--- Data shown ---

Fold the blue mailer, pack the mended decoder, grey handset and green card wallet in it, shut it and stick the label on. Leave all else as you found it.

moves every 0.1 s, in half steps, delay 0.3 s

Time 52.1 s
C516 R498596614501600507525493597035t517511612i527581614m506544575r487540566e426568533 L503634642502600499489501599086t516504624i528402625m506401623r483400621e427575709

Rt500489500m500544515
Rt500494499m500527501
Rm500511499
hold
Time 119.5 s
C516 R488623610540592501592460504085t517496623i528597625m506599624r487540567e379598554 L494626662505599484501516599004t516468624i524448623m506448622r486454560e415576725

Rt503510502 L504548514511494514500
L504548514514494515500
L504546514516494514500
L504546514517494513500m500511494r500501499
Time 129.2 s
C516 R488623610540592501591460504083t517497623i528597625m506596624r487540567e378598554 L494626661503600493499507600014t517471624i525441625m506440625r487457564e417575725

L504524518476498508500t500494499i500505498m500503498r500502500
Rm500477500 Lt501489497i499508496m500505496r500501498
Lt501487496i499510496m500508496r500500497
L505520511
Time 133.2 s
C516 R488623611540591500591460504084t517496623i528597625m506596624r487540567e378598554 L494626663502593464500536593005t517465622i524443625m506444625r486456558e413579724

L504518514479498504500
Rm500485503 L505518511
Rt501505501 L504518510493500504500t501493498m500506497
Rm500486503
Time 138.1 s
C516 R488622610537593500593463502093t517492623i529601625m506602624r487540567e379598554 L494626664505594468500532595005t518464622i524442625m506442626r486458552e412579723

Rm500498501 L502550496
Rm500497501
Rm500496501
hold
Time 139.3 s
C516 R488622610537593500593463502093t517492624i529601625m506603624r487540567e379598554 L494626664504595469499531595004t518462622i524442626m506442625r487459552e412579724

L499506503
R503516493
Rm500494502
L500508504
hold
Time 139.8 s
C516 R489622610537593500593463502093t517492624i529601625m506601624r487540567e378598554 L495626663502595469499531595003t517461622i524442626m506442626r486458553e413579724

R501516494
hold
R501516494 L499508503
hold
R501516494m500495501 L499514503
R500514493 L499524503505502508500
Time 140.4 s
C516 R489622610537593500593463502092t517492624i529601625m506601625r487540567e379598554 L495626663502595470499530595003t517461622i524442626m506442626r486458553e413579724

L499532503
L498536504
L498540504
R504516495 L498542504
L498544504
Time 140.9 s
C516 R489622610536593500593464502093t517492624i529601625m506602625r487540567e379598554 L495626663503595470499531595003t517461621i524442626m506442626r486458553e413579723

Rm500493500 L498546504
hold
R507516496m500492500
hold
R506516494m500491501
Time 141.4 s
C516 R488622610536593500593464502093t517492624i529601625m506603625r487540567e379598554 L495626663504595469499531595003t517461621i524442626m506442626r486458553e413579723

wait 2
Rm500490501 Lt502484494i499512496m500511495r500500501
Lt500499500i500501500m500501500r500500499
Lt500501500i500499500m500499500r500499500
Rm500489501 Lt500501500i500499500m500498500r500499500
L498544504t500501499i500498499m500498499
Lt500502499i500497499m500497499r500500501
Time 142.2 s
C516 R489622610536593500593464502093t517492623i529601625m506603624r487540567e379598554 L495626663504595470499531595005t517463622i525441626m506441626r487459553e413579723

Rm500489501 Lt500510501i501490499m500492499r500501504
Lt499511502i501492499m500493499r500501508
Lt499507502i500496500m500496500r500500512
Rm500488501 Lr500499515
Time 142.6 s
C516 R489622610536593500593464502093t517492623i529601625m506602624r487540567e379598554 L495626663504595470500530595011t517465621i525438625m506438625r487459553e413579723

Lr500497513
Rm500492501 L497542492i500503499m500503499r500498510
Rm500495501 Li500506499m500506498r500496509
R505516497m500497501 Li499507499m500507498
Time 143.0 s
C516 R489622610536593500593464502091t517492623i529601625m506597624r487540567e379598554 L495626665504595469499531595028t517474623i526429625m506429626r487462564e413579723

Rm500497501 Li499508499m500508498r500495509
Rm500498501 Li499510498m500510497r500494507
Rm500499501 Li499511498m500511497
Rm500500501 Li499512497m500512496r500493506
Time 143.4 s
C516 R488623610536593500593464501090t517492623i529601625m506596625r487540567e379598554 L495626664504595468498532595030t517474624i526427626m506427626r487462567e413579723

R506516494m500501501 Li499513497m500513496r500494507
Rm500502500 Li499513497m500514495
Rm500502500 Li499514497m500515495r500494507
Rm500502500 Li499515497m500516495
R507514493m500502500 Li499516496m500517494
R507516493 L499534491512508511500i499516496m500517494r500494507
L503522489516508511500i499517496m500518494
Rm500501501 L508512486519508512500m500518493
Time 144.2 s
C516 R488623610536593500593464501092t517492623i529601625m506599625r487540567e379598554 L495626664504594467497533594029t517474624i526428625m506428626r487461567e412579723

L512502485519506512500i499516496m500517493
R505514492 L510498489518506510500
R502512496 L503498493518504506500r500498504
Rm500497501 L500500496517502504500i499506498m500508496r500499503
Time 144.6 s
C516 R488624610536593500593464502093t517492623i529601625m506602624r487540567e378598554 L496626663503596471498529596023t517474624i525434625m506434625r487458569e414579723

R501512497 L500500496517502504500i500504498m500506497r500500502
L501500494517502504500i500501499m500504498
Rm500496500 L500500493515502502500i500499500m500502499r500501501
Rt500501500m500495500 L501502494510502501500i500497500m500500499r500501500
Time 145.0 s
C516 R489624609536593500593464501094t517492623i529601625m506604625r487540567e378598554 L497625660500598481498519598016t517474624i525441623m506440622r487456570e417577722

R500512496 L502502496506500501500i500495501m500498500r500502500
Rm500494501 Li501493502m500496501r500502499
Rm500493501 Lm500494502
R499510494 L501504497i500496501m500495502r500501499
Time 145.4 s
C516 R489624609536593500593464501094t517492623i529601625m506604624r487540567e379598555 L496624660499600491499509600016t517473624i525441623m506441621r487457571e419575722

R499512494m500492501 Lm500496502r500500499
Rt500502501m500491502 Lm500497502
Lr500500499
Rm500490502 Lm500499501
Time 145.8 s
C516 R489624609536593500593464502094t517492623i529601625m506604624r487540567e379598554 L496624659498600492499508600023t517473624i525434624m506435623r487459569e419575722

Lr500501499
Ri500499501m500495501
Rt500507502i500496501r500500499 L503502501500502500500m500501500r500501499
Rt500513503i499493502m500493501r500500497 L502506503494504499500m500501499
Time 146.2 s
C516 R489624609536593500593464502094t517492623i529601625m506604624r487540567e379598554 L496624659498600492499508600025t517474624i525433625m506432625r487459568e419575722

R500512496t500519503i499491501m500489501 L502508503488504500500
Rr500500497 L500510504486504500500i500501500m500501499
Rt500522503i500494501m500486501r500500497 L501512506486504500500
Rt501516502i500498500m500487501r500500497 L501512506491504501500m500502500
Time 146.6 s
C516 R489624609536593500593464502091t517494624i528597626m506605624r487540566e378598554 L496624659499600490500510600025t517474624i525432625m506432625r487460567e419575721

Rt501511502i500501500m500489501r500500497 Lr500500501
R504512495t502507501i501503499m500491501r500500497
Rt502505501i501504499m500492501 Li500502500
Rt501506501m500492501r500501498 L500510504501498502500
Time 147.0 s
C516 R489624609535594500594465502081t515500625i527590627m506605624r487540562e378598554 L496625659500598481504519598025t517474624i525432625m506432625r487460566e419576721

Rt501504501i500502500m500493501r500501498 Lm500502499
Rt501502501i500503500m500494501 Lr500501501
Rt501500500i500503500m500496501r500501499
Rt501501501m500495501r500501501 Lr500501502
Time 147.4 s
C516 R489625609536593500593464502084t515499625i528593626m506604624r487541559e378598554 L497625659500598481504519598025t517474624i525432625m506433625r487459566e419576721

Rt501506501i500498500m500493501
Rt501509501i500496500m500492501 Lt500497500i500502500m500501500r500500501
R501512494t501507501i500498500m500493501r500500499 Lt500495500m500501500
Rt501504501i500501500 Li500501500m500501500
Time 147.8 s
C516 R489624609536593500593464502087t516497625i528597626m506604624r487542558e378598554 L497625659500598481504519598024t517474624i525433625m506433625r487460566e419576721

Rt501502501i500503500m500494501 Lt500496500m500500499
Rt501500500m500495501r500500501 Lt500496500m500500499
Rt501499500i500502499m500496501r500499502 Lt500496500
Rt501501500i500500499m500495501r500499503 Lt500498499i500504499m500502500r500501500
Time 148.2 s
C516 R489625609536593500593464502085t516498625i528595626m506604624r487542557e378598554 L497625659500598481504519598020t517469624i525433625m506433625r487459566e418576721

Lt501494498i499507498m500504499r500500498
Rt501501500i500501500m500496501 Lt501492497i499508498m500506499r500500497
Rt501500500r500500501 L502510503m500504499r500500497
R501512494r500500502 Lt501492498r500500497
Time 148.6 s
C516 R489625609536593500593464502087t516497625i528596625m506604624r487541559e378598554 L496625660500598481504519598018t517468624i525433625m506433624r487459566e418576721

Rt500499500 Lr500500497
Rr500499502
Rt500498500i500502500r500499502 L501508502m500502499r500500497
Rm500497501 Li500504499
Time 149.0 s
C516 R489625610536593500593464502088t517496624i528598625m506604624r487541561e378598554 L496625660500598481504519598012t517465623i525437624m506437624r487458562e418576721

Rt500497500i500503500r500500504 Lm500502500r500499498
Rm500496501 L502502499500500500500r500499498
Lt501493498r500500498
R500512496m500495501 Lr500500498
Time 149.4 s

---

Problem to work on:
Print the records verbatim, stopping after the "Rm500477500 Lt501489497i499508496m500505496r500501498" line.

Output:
Fold the blue mailer, pack the mended decoder, grey handset and green card wallet in it, shut it and stick the label on. Leave all else as you found it.

moves every 0.1 s, in half steps, delay 0.3 s

Time 52.1 s
C516 R498596614501600507525493597035t517511612i527581614m506544575r487540566e426568533 L503634642502600499489501599086t516504624i528402625m506401623r483400621e427575709

Rt500489500m500544515
Rt500494499m500527501
Rm500511499
hold
Time 119.5 s
C516 R488623610540592501592460504085t517496623i528597625m506599624r487540567e379598554 L494626662505599484501516599004t516468624i524448623m506448622r486454560e415576725

Rt503510502 L504548514511494514500
L504548514514494515500
L504546514516494514500
L504546514517494513500m500511494r500501499
Time 129.2 s
C516 R488623610540592501591460504083t517497623i528597625m506596624r487540567e378598554 L494626661503600493499507600014t517471624i525441625m506440625r487457564e417575725

L504524518476498508500t500494499i500505498m500503498r500502500
Rm500477500 Lt501489497i499508496m500505496r500501498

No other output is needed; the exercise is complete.